Words by Sam Haddad | Photos courtesy of the Chris Bonington Picture Library
Losing someone you love can send you to a pretty dark place. But in the case of Sir Chris Bonington, arguably Britain’s most important mountaineer of the past century, grief can also take you somewhere a lot less expected. Namely to the Old Man of Hoy, a precarious sandstone sea stack 150 metres high in the sky above the Orkney archipelago.
83-year-old Bonington has twice suffered from a serious bereavement.

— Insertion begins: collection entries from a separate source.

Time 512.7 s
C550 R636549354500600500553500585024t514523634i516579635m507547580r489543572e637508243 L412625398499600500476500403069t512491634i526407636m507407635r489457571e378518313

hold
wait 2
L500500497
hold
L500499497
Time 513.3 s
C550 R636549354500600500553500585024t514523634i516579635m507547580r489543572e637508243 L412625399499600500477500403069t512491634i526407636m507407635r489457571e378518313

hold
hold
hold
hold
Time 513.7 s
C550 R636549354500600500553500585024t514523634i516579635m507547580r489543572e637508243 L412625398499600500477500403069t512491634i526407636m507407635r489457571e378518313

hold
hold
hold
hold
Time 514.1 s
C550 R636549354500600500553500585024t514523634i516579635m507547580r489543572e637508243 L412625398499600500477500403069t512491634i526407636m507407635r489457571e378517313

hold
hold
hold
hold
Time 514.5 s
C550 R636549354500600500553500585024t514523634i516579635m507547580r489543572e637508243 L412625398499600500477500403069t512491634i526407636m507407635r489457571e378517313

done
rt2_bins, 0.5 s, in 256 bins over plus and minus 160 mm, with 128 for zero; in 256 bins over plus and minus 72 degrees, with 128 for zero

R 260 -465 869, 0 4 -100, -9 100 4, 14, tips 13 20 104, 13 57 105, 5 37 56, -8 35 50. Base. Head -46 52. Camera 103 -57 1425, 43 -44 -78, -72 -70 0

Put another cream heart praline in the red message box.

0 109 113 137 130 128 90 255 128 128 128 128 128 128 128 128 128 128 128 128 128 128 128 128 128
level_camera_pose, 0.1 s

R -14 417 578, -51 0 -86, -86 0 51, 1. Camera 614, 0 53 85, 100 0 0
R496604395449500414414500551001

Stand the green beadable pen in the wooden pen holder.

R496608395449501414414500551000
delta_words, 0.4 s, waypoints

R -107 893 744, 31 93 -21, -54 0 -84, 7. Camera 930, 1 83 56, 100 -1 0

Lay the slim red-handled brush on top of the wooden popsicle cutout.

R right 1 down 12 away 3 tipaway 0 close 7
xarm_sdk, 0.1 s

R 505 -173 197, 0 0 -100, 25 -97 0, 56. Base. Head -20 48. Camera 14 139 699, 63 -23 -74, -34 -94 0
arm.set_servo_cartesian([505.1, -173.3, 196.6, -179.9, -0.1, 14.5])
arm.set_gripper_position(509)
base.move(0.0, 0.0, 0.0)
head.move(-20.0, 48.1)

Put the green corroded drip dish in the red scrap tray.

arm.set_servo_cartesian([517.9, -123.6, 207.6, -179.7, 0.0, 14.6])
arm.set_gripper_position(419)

First in 1966, when he lost his three-year-old son Conrad in a drowning accident, and then in 2014 when Wendy, his wife of 50 years, died from Motor Neurone Disease. Each time a climbing friend, first Tom Patey and later Leo Houlding sought to lift him from his deep anguish by suggesting they climb the iconic rock tower in northeastern Scotland.
“I sought consolation in this wild and lonely place…”
When his son died, Bonington had been climbing in Ecuador. Communication being what it was in the mid-1960s it took him days to find out the news, which made things even tougher for him and his wife Wendy back home. “I travelled non-stop to get back to England,” he tells me. “Then some weeks later Tom Patey [a leading Scottish climber at the time] one of the best climbing mates I’ve ever had, phoned me up and said, ‘We’re going to climb the sea stack the Old Man of Hoy.’ At first I thought, ‘No.’ But Wendy insisted I go for it. It did me the world of good.”
“It didn’t stop the grief I had but it made it much easier to contain it. I sought consolation in this wild and lonely place; with Leo Houlding it was a mirror of that. I’d just turned 80, and Wendy had recently died…”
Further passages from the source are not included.